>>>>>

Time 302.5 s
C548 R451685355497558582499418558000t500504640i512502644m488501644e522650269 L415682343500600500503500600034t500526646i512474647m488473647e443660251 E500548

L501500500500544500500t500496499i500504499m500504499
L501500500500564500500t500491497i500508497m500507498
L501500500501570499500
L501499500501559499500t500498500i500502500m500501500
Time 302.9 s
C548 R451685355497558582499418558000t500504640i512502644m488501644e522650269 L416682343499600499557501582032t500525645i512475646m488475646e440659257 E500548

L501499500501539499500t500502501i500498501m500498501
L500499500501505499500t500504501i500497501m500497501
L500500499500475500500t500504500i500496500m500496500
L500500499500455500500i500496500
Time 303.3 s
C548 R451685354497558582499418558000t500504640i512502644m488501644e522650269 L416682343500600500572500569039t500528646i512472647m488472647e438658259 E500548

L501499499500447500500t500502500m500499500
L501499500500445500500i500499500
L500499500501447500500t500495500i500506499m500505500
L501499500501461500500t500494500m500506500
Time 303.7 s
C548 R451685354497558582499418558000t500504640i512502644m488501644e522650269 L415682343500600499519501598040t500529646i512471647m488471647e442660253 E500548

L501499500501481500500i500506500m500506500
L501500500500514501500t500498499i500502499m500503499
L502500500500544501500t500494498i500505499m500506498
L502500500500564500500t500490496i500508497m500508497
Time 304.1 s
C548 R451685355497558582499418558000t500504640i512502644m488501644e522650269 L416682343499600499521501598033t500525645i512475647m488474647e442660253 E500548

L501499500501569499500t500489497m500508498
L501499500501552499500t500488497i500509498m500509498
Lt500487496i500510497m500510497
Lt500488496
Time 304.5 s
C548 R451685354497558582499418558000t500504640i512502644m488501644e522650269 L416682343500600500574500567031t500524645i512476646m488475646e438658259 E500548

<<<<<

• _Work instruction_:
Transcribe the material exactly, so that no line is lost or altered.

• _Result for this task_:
Time 302.5 s
C548 R451685355497558582499418558000t500504640i512502644m488501644e522650269 L415682343500600500503500600034t500526646i512474647m488473647e443660251 E500548

L501500500500544500500t500496499i500504499m500504499
L501500500500564500500t500491497i500508497m500507498
L501500500501570499500
L501499500501559499500t500498500i500502500m500501500
Time 302.9 s
C548 R451685355497558582499418558000t500504640i512502644m488501644e522650269 L416682343499600499557501582032t500525645i512475646m488475646e440659257 E500548

L501499500501539499500t500502501i500498501m500498501
L500499500501505499500t500504501i500497501m500497501
L500500499500475500500t500504500i500496500m500496500
L500500499500455500500i500496500
Time 303.3 s
C548 R451685354497558582499418558000t500504640i512502644m488501644e522650269 L416682343500600500572500569039t500528646i512472647m488472647e438658259 E500548

L501499499500447500500t500502500m500499500
L501499500500445500500i500499500
L500499500501447500500t500495500i500506499m500505500
L501499500501461500500t500494500m500506500
Time 303.7 s
C548 R451685354497558582499418558000t500504640i512502644m488501644e522650269 L415682343500600499519501598040t500529646i512471647m488471647e442660253 E500548

L501499500501481500500i500506500m500506500
L501500500500514501500t500498499i500502499m500503499
L502500500500544501500t500494498i500505499m500506498
L502500500500564500500t500490496i500508497m500508497
Time 304.1 s
C548 R451685355497558582499418558000t500504640i512502644m488501644e522650269 L416682343499600499521501598033t500525645i512475647m488474647e442660253 E500548

L501499500501569499500t500489497m500508498
L501499500501552499500t500488497i500509498m500509498
Lt500487496i500510497m500510497
Lt500488496
Time 304.5 s
C548 R451685354497558582499418558000t500504640i512502644m488501644e522650269 L416682343500600500574500567031t500524645i512476646m488475646e438658259 E500548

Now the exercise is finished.